The idea of probing the body's interior with radiation stretches back to experiments with X rays in the 1800s, but more than a century later, images taken with radiological scans still are not considered reliable enough to, for example, serve as the sole indicator of the efficacy of a cancer treatment. Lisa Karam, a biochemist at the National Institute of Standards and Technology (NIST) and a few dozen of her colleagues across North America have set out to change that.
The group of radiology specialists from a number of institutions has recently published* a pair of papers that Karam describes as part of a major effort to turn medical imaging—CT scans, PET scans, MRIs, X rays and the like—into a quantitative research tool, one that produces reliable numbers.
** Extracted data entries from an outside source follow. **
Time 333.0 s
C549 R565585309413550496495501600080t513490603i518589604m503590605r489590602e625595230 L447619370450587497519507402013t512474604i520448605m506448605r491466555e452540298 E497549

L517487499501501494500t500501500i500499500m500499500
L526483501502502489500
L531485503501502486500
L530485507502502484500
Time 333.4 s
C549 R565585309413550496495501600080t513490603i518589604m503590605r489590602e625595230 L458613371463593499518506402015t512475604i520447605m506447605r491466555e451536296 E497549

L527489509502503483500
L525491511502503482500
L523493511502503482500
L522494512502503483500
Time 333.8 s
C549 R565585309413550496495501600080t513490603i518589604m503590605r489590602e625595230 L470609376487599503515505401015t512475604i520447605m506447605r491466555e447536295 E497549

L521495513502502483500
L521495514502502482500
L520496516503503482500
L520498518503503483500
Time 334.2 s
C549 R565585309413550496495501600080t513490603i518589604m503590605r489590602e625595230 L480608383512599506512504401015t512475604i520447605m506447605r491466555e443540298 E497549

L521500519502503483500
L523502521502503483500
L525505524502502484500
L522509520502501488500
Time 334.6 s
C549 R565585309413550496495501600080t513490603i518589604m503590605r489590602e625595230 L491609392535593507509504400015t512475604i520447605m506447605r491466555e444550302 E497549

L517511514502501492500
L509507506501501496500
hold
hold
Karam says her hope is that the group's efforts will enable scientists to determine whether a new drug or treatment method is working within weeks rather than months or years, thereby cutting down on the time it takes to get an effective new therapy approved for patients.
"Let's say doctors are studying an experimental drug that might destroy lung tumors," says Karam, "CT scans might show that patients' lung tumors shrink after a few weeks on the drug, but regulators would not accept this as evidence that the drug works because legitimate concerns exist about other variables that might be responsible for the apparent change in the image. What we want to do is get control over enough of those variables so that these concerns will fall away."
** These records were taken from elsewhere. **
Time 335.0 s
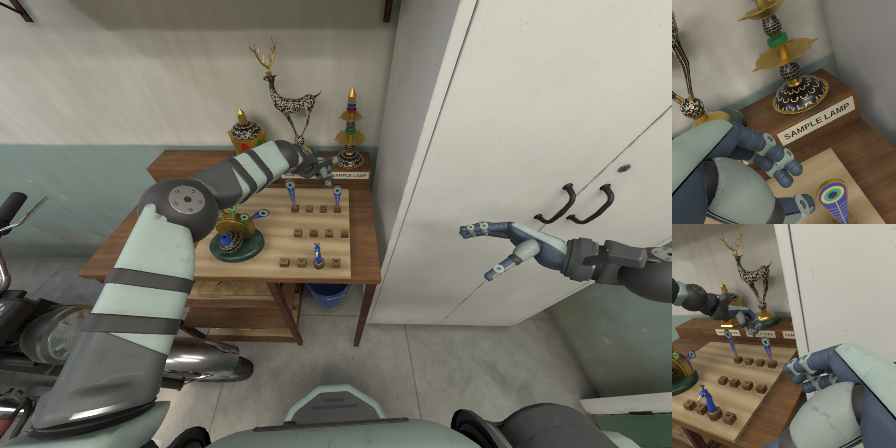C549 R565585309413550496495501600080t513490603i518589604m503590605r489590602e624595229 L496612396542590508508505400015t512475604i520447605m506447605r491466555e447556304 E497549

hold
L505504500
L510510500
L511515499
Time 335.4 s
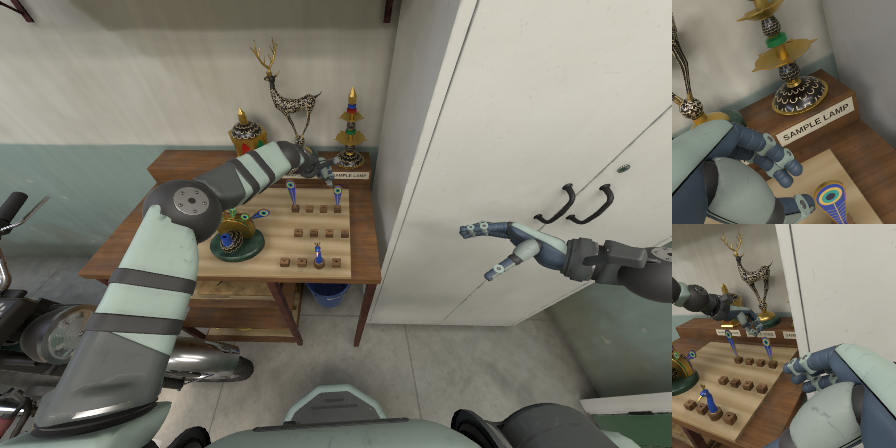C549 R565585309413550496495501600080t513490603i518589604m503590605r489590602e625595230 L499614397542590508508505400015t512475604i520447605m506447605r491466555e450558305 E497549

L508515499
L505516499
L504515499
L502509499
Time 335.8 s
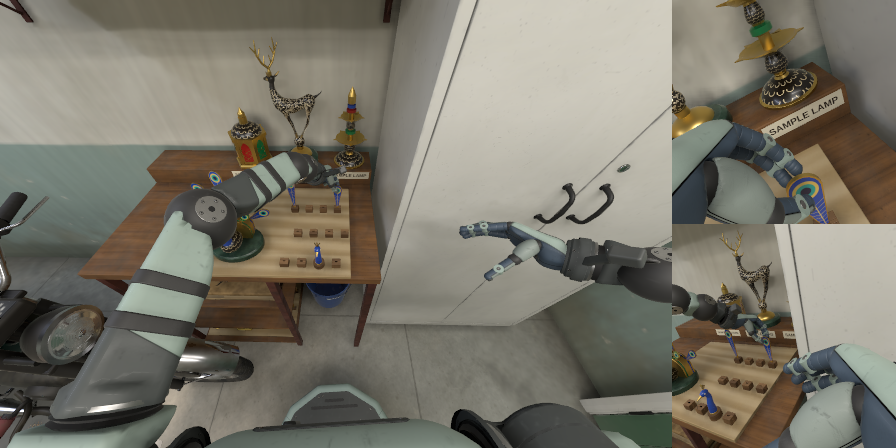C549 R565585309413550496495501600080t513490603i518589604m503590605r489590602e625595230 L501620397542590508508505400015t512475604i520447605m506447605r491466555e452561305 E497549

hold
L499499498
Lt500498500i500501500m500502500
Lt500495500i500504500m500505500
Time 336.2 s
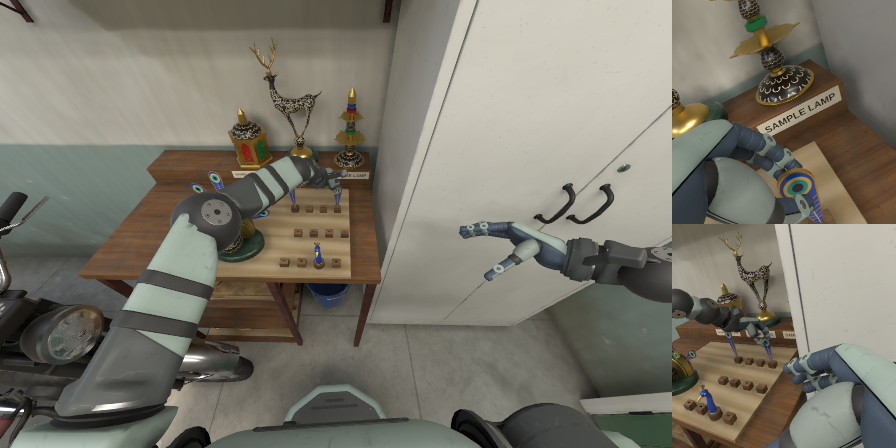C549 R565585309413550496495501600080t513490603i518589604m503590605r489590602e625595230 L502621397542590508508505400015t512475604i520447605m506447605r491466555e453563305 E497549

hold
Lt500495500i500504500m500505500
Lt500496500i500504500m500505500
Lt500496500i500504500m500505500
The many coauthors of the two papers are members of a subgroup of the Radiological Society of North America called the Quantitative Imaging Biomarker Alliance (QIBA). NIST's primary role, Karam says, is in helping to get control of anything involved in the imaging process that has to do with measurable physical values, from the radiation beams to the properties of the tissues being imaged.
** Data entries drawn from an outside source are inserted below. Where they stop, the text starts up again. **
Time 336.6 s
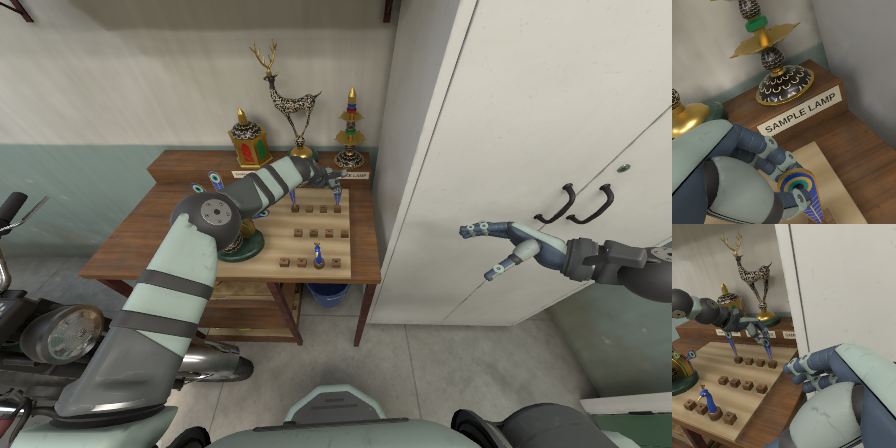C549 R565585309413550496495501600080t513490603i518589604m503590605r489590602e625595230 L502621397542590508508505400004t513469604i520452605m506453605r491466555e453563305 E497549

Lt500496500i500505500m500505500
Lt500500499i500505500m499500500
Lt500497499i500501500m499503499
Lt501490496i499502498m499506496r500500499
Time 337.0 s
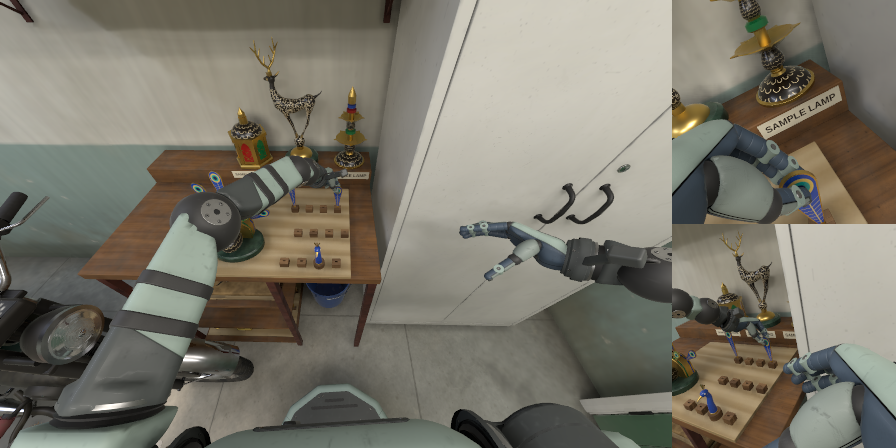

In the example of lung tumors, Karam says, one problem is that lung tissue has a spongy quality and moves during the scan as a patient breathes. "If a patient moves a couple of millimeters during a scan, it can affect your measurement of a 10-mm tumor," she says. "So we are creating a plastic 'benchmark' that can be used to quantify this movement and account for it in the image analysis. We also are creating objects of defined density to calibrate scanners, so you can be sure of what you are measuring even if the surrounding tissue's density varies."
The first of the two papers discusses how the radiology community can best come together to make quantitative imaging the norm in medicine; the second, how to overcome longstanding issues that have discouraged the health care community from supporting the idea. Karam says more papers from QIBA are in the works: a near-term goal is to offer a method of handling data so that it can be useful in evaluating treatment methods.
"We're trying to develop a milieu for medical imaging," Karam says. "We want to show the world that a medical image can be a useful tool for medical decision making. It can give you hard numbers you can take to your insurance company and use as justification to get treatment."